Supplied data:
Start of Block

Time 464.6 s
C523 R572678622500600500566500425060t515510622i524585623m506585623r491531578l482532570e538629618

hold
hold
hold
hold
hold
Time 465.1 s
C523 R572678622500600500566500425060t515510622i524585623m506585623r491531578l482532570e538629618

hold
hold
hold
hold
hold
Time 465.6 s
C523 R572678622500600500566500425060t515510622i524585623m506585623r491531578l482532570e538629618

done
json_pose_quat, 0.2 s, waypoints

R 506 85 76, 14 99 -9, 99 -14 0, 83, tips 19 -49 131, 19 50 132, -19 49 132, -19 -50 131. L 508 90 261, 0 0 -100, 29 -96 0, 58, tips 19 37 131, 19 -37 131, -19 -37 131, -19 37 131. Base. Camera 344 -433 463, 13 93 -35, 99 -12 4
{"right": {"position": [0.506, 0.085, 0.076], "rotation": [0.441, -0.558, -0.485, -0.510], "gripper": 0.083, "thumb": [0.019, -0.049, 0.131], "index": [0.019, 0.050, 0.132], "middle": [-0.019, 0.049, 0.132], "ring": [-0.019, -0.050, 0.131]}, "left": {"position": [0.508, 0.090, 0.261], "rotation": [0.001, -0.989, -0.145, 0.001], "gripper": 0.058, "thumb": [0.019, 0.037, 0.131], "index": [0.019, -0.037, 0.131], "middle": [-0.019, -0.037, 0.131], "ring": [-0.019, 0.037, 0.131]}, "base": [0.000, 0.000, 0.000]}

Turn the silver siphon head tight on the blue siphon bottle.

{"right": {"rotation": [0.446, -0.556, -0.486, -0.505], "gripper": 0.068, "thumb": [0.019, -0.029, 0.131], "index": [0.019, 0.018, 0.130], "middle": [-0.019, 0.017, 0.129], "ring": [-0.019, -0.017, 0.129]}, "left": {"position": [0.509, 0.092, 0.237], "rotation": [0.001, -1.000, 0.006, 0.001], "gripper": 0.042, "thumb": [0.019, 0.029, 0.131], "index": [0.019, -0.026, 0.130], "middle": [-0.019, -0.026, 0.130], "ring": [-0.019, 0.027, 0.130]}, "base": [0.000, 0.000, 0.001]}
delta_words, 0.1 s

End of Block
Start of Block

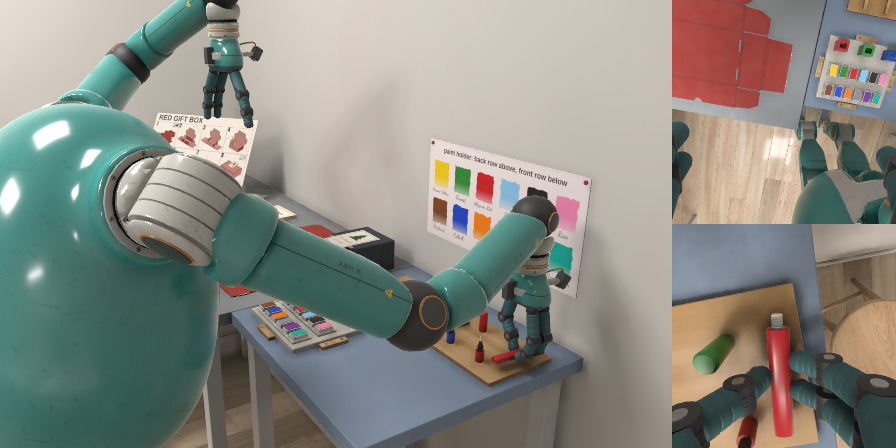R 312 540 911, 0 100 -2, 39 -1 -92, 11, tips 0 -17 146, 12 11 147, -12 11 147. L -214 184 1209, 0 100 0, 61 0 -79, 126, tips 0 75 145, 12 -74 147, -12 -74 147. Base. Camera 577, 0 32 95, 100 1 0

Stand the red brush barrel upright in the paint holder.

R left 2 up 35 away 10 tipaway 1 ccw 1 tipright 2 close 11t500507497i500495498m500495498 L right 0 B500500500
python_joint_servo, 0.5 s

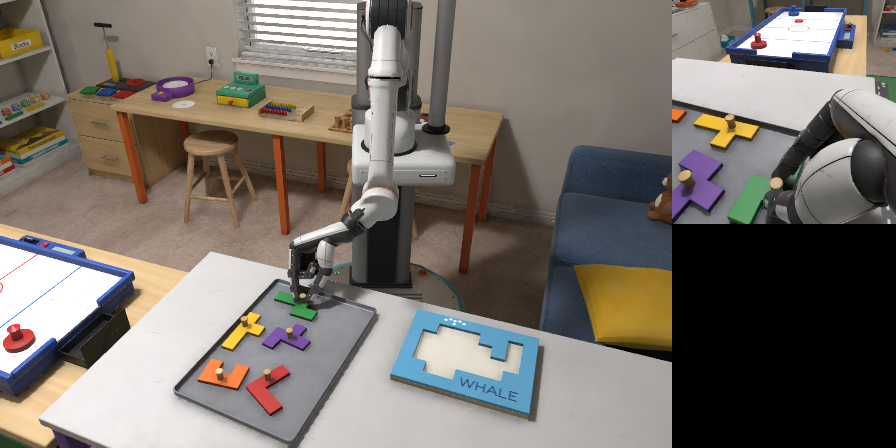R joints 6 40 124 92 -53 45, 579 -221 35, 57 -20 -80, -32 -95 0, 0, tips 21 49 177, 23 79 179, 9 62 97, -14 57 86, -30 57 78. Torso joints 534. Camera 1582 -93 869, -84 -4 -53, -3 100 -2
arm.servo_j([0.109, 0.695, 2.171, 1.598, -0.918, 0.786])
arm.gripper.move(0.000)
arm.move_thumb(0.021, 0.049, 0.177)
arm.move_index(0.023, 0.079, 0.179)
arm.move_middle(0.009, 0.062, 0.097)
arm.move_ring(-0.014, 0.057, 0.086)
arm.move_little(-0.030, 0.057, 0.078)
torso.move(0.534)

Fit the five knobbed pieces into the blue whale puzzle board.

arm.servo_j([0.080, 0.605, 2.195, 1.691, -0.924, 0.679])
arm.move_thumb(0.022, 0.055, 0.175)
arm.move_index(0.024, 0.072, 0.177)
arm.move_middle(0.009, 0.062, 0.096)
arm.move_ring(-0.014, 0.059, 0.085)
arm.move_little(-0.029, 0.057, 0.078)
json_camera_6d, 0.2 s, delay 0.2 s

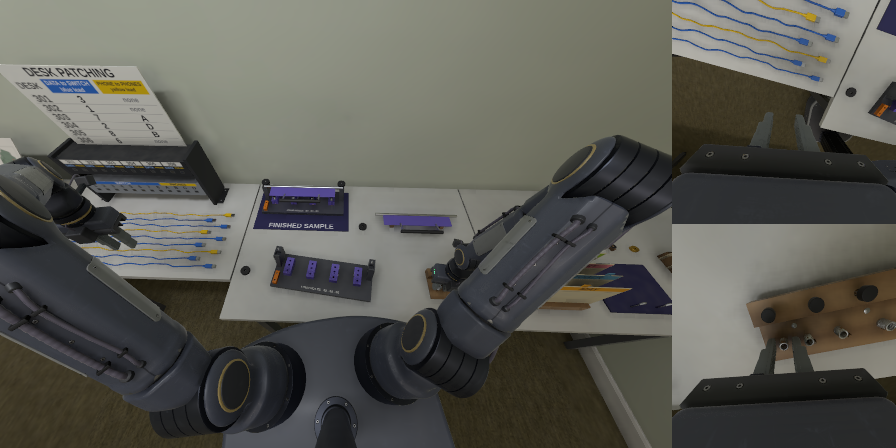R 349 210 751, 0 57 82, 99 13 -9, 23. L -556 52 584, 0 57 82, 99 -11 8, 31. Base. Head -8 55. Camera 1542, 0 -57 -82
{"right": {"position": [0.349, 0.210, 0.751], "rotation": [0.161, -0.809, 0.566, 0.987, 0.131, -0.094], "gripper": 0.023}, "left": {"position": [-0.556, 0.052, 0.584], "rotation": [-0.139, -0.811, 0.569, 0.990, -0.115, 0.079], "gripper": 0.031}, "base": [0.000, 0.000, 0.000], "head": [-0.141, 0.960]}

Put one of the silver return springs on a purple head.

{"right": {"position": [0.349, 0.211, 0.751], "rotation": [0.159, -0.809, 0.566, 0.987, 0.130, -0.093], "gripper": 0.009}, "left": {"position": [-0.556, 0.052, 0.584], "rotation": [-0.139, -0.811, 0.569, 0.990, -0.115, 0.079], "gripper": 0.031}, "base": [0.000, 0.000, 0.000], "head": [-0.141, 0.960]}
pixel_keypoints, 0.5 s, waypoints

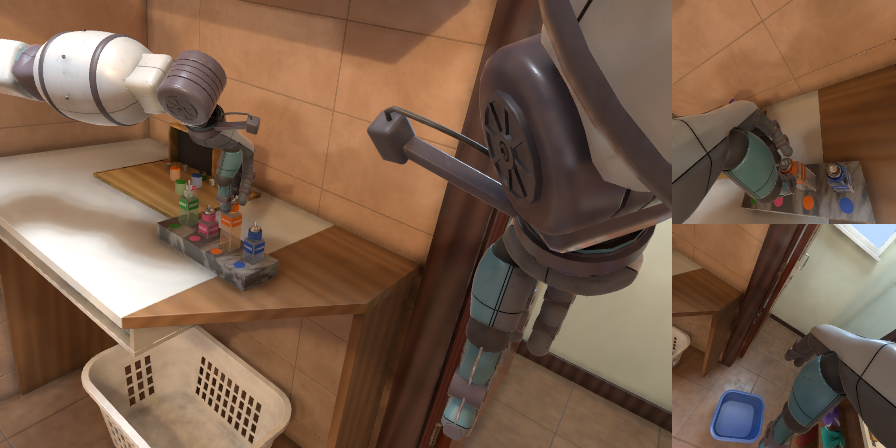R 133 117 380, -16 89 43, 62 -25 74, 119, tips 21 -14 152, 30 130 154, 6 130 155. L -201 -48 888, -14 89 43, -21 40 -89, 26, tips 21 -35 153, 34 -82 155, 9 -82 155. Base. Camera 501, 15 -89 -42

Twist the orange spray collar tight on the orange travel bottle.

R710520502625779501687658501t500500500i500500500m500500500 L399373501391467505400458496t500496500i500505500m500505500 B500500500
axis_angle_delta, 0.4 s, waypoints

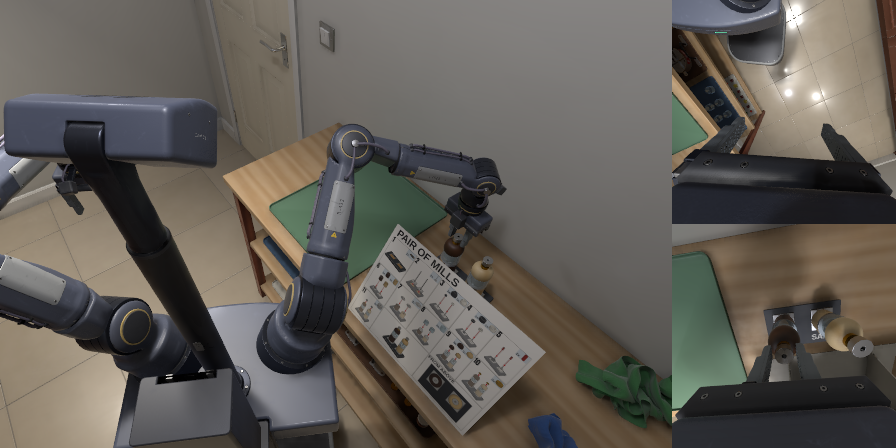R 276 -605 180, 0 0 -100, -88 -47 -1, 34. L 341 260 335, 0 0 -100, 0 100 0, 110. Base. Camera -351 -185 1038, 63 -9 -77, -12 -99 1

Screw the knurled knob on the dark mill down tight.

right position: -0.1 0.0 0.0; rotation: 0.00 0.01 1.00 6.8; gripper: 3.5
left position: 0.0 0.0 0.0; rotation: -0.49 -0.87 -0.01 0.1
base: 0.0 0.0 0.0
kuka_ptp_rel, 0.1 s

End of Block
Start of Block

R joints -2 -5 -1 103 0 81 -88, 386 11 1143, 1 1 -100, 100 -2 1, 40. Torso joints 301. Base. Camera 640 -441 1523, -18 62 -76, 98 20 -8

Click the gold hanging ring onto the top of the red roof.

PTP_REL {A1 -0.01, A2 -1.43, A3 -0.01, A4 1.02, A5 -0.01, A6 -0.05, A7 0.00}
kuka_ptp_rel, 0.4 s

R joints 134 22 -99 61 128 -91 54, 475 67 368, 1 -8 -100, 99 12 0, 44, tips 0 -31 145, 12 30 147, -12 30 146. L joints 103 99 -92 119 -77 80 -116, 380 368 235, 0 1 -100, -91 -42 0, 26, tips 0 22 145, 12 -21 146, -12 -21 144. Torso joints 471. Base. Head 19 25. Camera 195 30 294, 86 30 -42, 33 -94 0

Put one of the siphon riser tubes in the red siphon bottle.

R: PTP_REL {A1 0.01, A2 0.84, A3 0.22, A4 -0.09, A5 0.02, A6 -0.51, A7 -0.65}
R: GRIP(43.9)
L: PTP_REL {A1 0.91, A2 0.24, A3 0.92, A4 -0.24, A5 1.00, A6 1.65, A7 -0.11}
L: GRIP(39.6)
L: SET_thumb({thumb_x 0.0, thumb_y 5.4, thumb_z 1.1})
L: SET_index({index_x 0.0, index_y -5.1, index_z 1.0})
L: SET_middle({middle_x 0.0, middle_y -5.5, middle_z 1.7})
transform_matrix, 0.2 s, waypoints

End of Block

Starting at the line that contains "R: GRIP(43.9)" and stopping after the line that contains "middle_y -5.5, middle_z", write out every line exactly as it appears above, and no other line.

R: GRIP(43.9)
L: PTP_REL {A1 0.91, A2 0.24, A3 0.92, A4 -0.24, A5 1.00, A6 1.65, A7 -0.11}
L: GRIP(39.6)
L: SET_thumb({thumb_x 0.0, thumb_y 5.4, thumb_z 1.1})
L: SET_index({index_x 0.0, index_y -5.1, index_z 1.0})
L: SET_middle({middle_x 0.0, middle_y -5.5, middle_z 1.7})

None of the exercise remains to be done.